Yemek ile tıkınmak arasındaki farkı karıştıran ve bunun bir kültür ve sofra adabının parçası olduğunu ıskalayan anlayış içerisinde, ekonomiyi de aynı tondan konuşur hale geldik. Oysa bizim perhize ya da aşırı yemeye değil, sağlıklı beslenmeye ihtiyacımız var. Rakam yükseldikçe ya da faizdeki gibi düştükçe her şeyin normal olduğunu zanneden bir zihni yaklaşımın çarpık sonuçlarını yaşıyoruz.
Öncelikle ekonomi dediğinizde aklınıza gelen ilk eylemin planlama olması gerekir. Ama biz daha yüksek büyümeden, daha çok ihracattan, daha çok üretmekten, daha çok tüketmekten bahseder durumdayız.
İşte başımıza ne geliyorsa da bundan geliyor. Plansız bir anlayış içerisinde günlük bulduğu parayı yiyen, bütçeyi para bulmak zanneden, bütçe yönetmeyi de kasada ne var ne yok onun üzerinden hesaplayan, ama paranın maliyeti olduğunu bilmeden harcayan bir yaklaşımın çıktılarını görüyoruz.
Seçim süreci yaklaştıkça bu söylemin daha garip bir hal aldığına, hatta ekonomi yönetimi tarafında her şeyin yolunda olduğunu anlatmak adına abartılarak anlatıldığına ve bu haliyle az kalan güvenin de yerle yeksan edildiğine şahit oluyoruz.
Son olarak batarya fabrikasının açılışında Cumhurbaşkanı Erdoğan’ın açıklamaları oldu. İnanın bana ben bir batarya fabrikası açıyor olsaydım, günlük bu tür sorunlardan bahsetmez, vizyoner bir biçimde geleceğin teknolojileri ve ekonomisi adına öngörüleri anlatmayı tercih ederdim.
Bunu bir gazeteci olarak ben böyle düşünürken, ne yazık ki ekonominin başındaki isimler, batarya fabrikasından ya da bunun getirisi olan ekonomiden iki cümle söz ettikten sonra, meseleyi seçim konuşmasına çevirmeyi tercih ediyorlar. Çok acı ama gerçek.
Peki diyelim ki ona da tamam.
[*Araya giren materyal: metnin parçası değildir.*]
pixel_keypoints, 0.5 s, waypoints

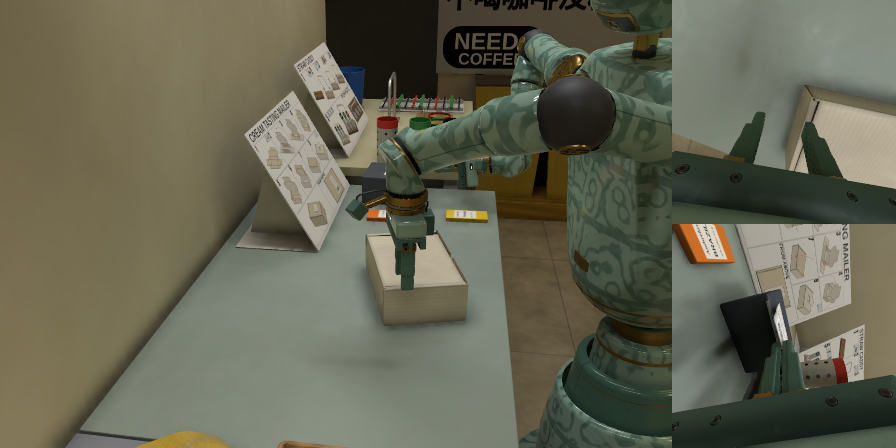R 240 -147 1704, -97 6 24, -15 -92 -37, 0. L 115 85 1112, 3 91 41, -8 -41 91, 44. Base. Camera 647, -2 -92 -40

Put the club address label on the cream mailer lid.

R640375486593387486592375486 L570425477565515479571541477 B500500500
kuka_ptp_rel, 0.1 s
Konuşulan ne? İfade şu: “Ülkemizin sanayisini, tarımını, enerjisini, altyapısını büyütmeden soframıza koyduğumuz ekmeği büyütemeyiz.” Doğru mu, doğru ama eksik. O eksik hali de zaten neden evin bir türlü derlenip toparlanmadığının kanıtı niteliğinde.
Çünkü bizim ekmeğimizi büyütmek için bunlarla ilgili hamleler yapmamız gerekiyor ama o hamle büyütmek değil. Planlı bir kalkınma modeli içinde, rekabet edebilir, verimliliğini arttırmış, katma değer yaratan faaileyetler gerçekleştirip, sonuçta da bir büyüme rakamı elde etmenin ötesinde kalkınmaktır.
Türkiye’nin sanayisini büyütmesi gerekmiyor. Kalkındırması, rekabet edebilir ve sürdürülebilir bir hale getirmesi ihtiyacı var. Tarımını büyütmesi gerekmiyor. Teknolojiyi ve insan kaynağını doğru kurgulayıp, tarım topraklarından en fazla verimi alıp, planlı bir üretim içinde ithalata ihtiyaç bırakmayan, üretenin ürettiğinden para kazandığı, insanların da makul fiyatlara ürünlere ulaştığı bir yapı kurmamız gerekiyor.
Ülkemizin enerjisini büyütmemiz de gerekmiyor. Yenilenebilir enerji kaynağı potansiyelini doğru kurgulayıp, enerji eğilimlerinin yerelde üretim tüketim üzerine kurgulu olduğunu görüp, Çoruh’ta görevsiz barajlardan enerji üretip İstanbul’a taşımanın modasının geçtiğini bilmemiz gerekiyor. Peki altyapı? Onun da büyümesi şart değil.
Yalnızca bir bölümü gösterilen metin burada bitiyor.